A advocacia não está sendo extinta. Longe disso. Ela está sendo, sim, profundamente transformada. E, como toda grande transformação, isso exige de nós um compromisso com a formação continuada, uma postura crítica diante das novidades e, acima de tudo, uma disposição genuína para abraçar o novo. O profissional que se mantiver ancorado exclusivamente em práticas herdadas, desconectadas da vibrante realidade tecnológica que nos cerca, provavelmente verá sua relevância diminuir de forma drástica. Por outro lado, o advogado que souber aliar a rica tradição jurídica com a inovação tecnológica será uma peça-chave, indispensável em um ecossistema cada vez mais complexo, plural e interdependente.
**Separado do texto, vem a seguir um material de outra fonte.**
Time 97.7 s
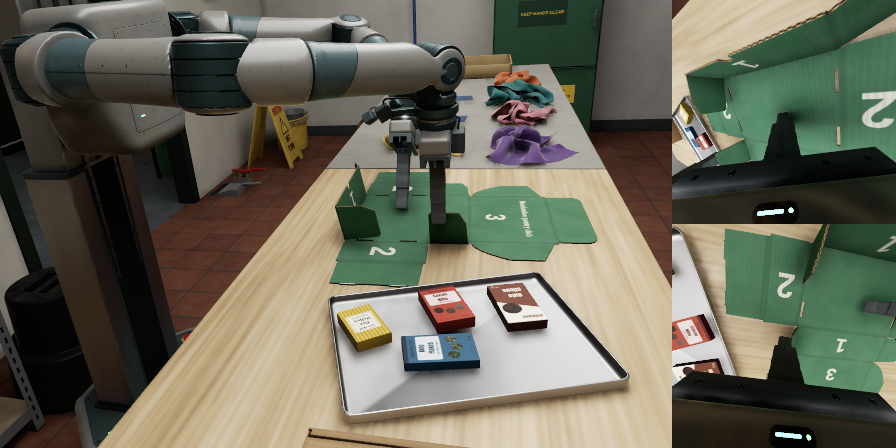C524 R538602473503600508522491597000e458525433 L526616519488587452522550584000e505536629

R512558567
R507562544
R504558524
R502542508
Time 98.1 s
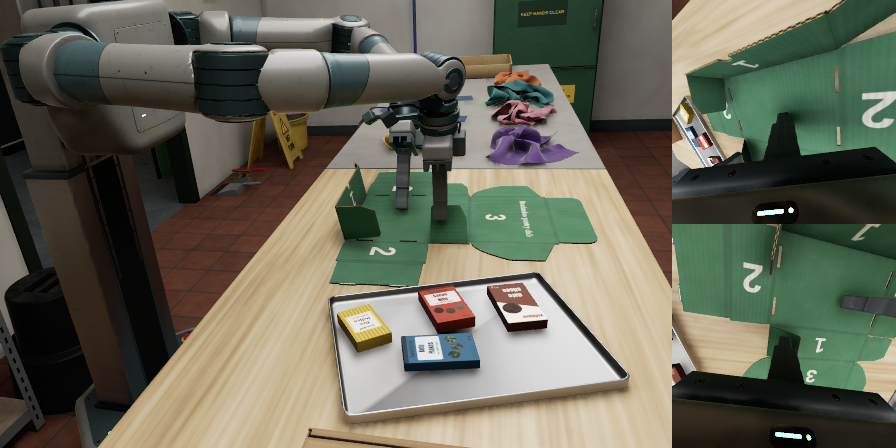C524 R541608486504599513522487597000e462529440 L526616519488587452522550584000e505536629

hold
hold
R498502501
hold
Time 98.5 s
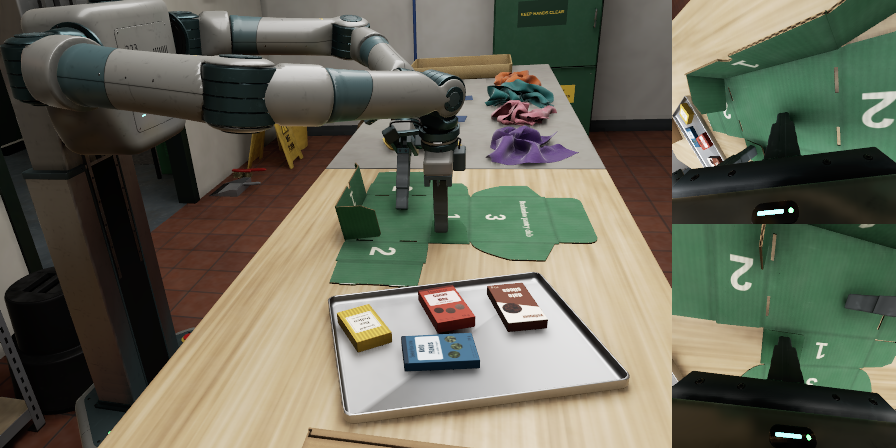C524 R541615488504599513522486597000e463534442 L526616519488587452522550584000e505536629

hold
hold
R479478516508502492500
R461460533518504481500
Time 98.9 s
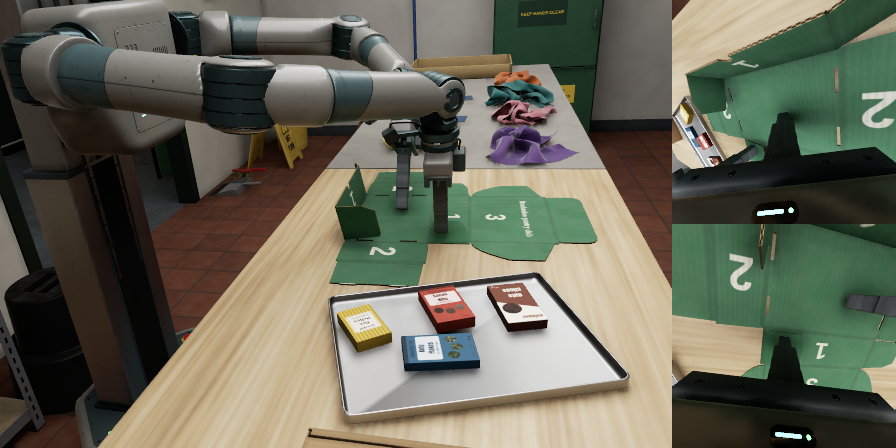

O futuro da advocacia não é uma distopia a ser temida, mas uma oportunidade a ser construída. Contudo, esse futuro será, sem dúvida, incompatível com o imobilismo. Cabe a nós, operadores do direito, assumirmos o protagonismo desse processo. Porque, no fim das contas, nenhuma inteligência — seja ela artificial ou não,é capaz de substituir o que há de mais essencial e humano na nossa profissão: a inestimável capacidade de interpretar a norma diante da vida concreta de cada indivíduo, de mediar conflitos com empatia e sabedoria, e de lutar incansavelmente por justiça mesmo quando ela parece ser a opção mais improvável. É essa chama humana que nos define e que nos guiará nessa fascinante jornada.
**Este artigo não reflete, necessariamente, a opinião da Revista Fórum.